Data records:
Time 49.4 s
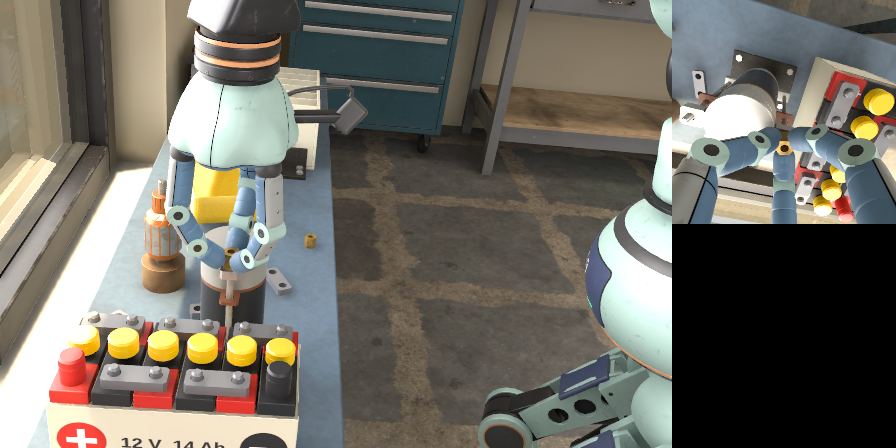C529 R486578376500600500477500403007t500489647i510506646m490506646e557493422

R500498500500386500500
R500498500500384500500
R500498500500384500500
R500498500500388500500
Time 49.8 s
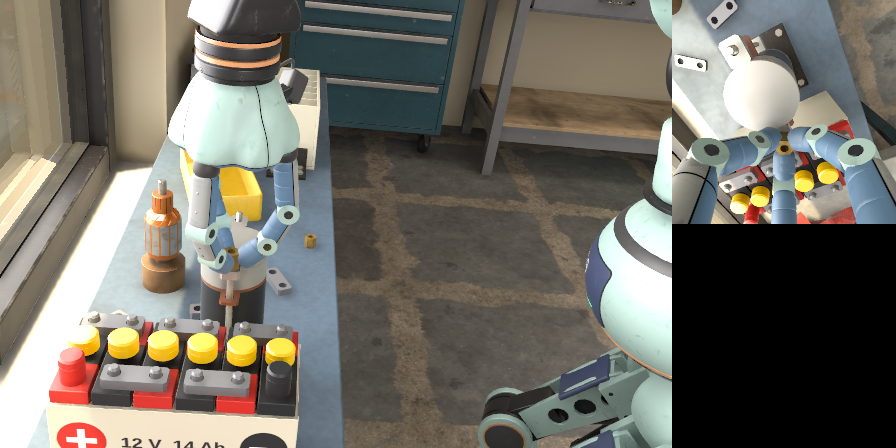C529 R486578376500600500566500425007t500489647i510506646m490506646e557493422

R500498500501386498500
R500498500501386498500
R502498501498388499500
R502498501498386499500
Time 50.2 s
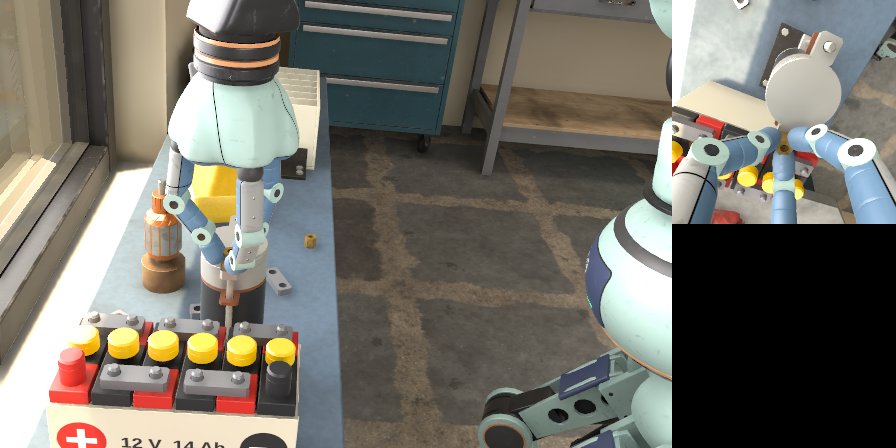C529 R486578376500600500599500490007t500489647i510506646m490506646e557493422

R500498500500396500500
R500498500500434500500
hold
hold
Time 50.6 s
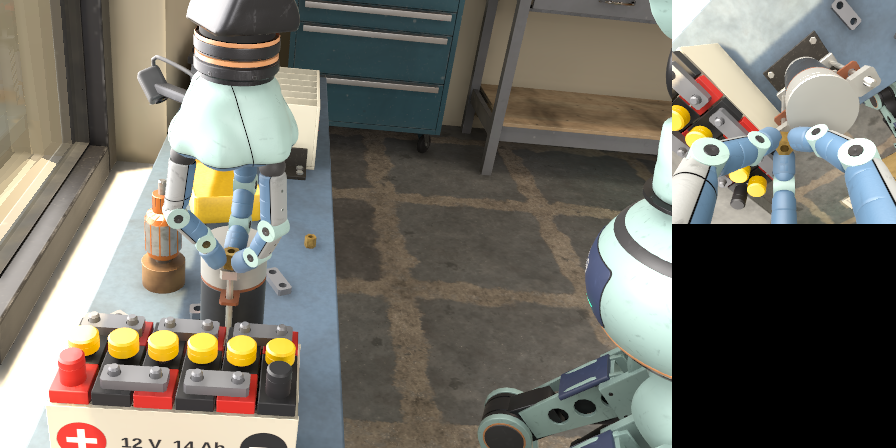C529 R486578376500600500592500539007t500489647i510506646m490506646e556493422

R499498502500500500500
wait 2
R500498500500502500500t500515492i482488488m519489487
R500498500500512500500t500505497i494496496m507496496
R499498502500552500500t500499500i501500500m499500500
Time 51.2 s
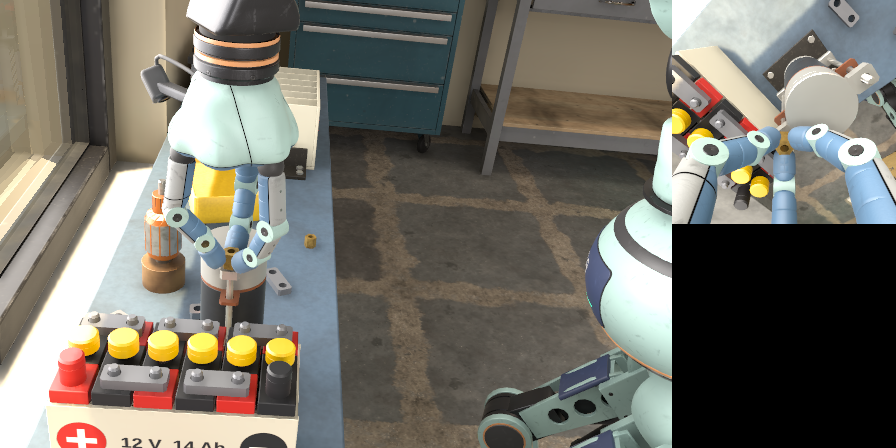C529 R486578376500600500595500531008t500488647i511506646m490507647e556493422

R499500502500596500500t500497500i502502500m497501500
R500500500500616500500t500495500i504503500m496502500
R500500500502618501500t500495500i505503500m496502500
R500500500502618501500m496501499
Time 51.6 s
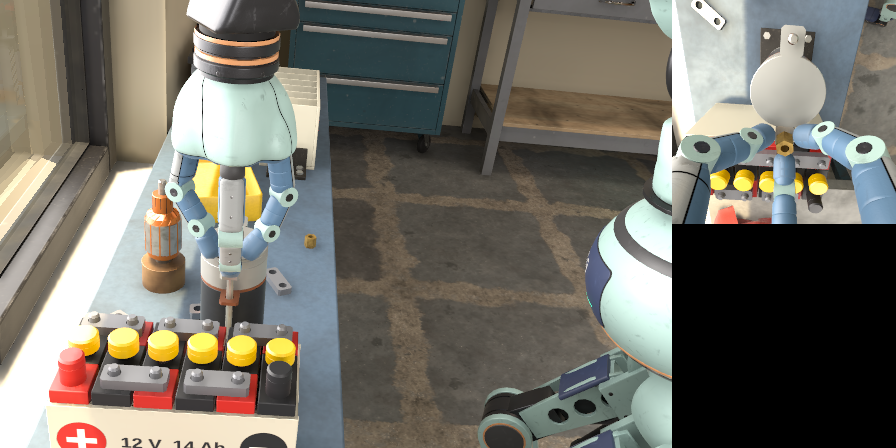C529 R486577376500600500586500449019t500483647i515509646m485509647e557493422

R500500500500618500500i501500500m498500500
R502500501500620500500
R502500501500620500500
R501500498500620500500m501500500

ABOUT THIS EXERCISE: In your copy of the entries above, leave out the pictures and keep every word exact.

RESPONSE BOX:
Time 49.4 s
C529 R486578376500600500477500403007t500489647i510506646m490506646e557493422

R500498500500386500500
R500498500500384500500
R500498500500384500500
R500498500500388500500
Time 49.8 s
C529 R486578376500600500566500425007t500489647i510506646m490506646e557493422

R500498500501386498500
R500498500501386498500
R502498501498388499500
R502498501498386499500
Time 50.2 s
C529 R486578376500600500599500490007t500489647i510506646m490506646e557493422

R500498500500396500500
R500498500500434500500
hold
hold
Time 50.6 s
C529 R486578376500600500592500539007t500489647i510506646m490506646e556493422

R499498502500500500500
wait 2
R500498500500502500500t500515492i482488488m519489487
R500498500500512500500t500505497i494496496m507496496
R499498502500552500500t500499500i501500500m499500500
Time 51.2 s
C529 R486578376500600500595500531008t500488647i511506646m490507647e556493422

R499500502500596500500t500497500i502502500m497501500
R500500500500616500500t500495500i504503500m496502500
R500500500502618501500t500495500i505503500m496502500
R500500500502618501500m496501499
Time 51.6 s
C529 R486577376500600500586500449019t500483647i515509646m485509647e557493422

R500500500500618500500i501500500m498500500
R502500501500620500500
R502500501500620500500
R501500498500620500500m501500500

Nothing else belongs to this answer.